El desembarco de grandes proyectos energéticos y tecnológicos sigue alimentando el debate sobre el modelo de desarrollo que se está consolidando en Aragón. Mientras en territorios como el Matarranya la posible implantación de proyectos eólicos provoca una profunda división social, en Zaragoza el conflicto ha estallado por otro motivo.
La llegada de Microsoft, con su propuesta para levantar uno de los mayores centros de datos planteados en la geografía aragonesa, ha puesto en pie de guerra a parte de las personas propietarias de los terrenos sobre los que descansarán las instalaciones.
La parte afectada denuncia que el Gobierno de Aragón les expropia unas parcelas clasificadas en el Plan Urbanístico como suelo urbanizable no delimitado de uso terciario, aplicando una valoración que consideran impropia de esa clasificación urbanística.
Ana Garza es vecina de Calaceit y una de las afectadas, y señala que la tasación, que "no viene ni del Gobierno de Aragón ni del Ayuntamiento de Zaragoza", sino que la ha hecho "un perito contratado por Microsoft", se ha fijado en 1,75 euros el metro cuadrado. Cifra que califican de "precio ridículo", teniendo en cuenta que las fincas están en las inmediaciones de Puerto Venecia.
Según explica la afectada para matarranya.media, "hace un par de años recibimos una llamada anónima de una persona del extranjero que quería comprar los terrenos a un precio irrisorio". Una oferta de compra que la familia rechazó por considerarla muy inferior al valor real de las parcelas.
"Nos dijeron que, si queríamos saber qué empresa estaba detrás de la operación, debíamos firmar un acuerdo de confidencialidad. Nos negamos, y al tiempo descubrimos por prensa de que era Microsoft", relata Ana Garza. Poco después recibieron una nueva llamada en la que, asegura la afectada, se les advirtió que, si no aceptaban la oferta, los terrenos acabarían siendo expropiados.
"Les respondimos que ya nos veríamos en la expropiación". ¿Cuál fue su sorpresa? "El Gobierno de Aragón anunció que iba a tramitar un PIGA (Plan de Interés General de Aragón)", puesto que es un proyecto que "va a generar 3.000 puestos de trabajo". Sin embargo, tal y como alega la afectada, para que Gobierno de Aragón apruebe un PIGA, debería existir un proyecto. Y "por la información que nosotros tenemos", la compañía no ha presentado ningún proyecto. Sólo ha registrado una memoria.
Sin embargo, Ana Garza sostiene que esa memoria ha bastado para que Gobierno de Aragón y Ayuntamiento de Zaragoza hayan seguido adelante con el proceso. De hecho, "ni siquiera podemos acceder a los terrenos. Están vallados y han comenzado los trabajos de limpieza", denuncia.
Además, la afectada explica que, a su juicio, el procedimiento de expropiación no ha seguido los cauces habituales. Si bien los afectados presentaron la correspondiente hoja de aprecio donde valoraban sus fincas, desde la administración recibieron una contestación anunciándoles que ya habían sido expropiados.

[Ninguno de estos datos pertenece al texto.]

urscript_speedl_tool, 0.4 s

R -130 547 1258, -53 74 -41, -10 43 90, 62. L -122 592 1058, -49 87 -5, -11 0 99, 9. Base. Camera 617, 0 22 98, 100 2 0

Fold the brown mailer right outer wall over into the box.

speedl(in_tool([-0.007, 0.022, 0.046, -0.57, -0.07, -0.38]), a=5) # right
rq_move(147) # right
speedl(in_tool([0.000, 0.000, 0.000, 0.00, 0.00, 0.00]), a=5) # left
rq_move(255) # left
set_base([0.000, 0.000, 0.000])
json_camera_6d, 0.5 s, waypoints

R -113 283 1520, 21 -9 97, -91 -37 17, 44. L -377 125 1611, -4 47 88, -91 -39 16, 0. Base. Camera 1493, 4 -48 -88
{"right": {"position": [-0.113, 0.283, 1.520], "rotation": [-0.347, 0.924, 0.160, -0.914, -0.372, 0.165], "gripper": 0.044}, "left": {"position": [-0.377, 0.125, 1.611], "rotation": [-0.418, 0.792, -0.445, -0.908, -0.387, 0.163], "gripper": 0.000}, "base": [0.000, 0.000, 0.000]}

"No hemos cobrado ni un duro, el Gobierno de Aragón ya ha puesto mis terrenos a nombre de Microsoft y no hemos podido defender lo que consideramos el valor real de las parcelas". Asimismo, Ana Garza asegura que la multinacional ya había accedido a los terrenos antes incluso de que el cambio de titularidad les fuese comunicado de manera oficial, un hecho que, junto a otras familias afectadas por el futuro centro de datos, han llevado a los tribunales.

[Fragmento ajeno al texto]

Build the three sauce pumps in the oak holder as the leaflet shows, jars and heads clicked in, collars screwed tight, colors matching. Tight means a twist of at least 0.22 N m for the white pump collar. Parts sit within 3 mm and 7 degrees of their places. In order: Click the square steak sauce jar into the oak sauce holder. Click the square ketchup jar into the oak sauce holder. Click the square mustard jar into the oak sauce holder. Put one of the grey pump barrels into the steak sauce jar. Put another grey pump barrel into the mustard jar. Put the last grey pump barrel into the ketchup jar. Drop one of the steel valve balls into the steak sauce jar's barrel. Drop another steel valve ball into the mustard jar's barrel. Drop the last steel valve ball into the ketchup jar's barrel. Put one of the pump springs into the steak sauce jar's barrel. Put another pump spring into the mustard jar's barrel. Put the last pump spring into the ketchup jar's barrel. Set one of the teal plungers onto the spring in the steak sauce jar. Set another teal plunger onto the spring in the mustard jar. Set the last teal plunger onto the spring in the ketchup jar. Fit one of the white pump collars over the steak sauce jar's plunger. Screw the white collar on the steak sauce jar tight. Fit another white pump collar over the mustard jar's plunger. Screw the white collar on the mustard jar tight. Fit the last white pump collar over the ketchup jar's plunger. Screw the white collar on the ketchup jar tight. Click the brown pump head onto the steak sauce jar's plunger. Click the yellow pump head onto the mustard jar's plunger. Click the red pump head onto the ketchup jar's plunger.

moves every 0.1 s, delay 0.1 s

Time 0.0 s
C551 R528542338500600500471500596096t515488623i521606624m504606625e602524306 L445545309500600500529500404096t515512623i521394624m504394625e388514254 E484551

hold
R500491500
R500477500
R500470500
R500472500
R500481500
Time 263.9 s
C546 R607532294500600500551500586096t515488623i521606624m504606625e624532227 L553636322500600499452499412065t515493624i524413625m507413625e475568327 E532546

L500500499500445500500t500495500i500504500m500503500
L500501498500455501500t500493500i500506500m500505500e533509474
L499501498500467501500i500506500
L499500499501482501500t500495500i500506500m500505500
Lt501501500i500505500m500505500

Según explicó el rotativo El Mundo, Microsoft sostiene que el proceso se ajusta a la legalidad, mientras que el Gobierno de Aragón defiende el interés general de dicho proyecto.

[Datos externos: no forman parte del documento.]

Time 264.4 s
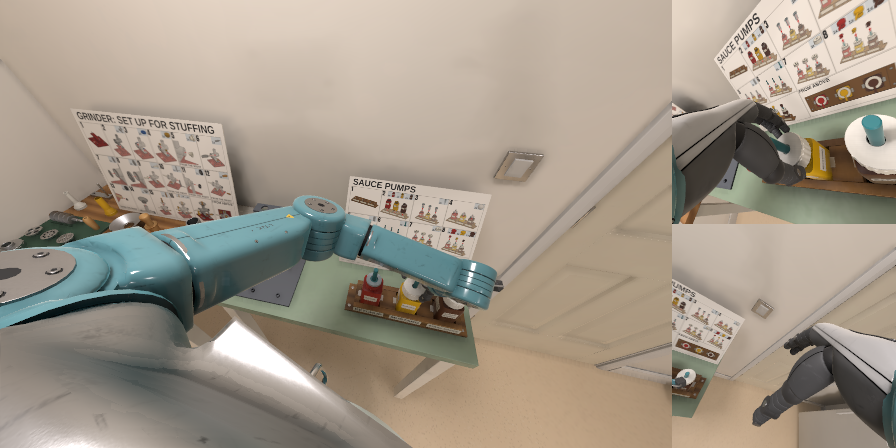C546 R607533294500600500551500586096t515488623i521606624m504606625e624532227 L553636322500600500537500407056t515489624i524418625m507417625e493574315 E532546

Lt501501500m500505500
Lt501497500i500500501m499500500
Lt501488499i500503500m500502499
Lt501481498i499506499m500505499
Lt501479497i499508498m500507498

Las palabras de Ana Garza encuentran eco en el Matarranya, donde se vive con recelo el avance de proyectos vinculados a los centros de datos y al consumo que precisan, tanto de agua como de energía. Y es que, si bien parecen conflictos independientes, comparten una misma esencia: el trato de favor a grandes multinacionales cuya capacidad de influencia sitúa sus intereses por encima de los derechos patrimoniales y las necesidades del territorio que habitan.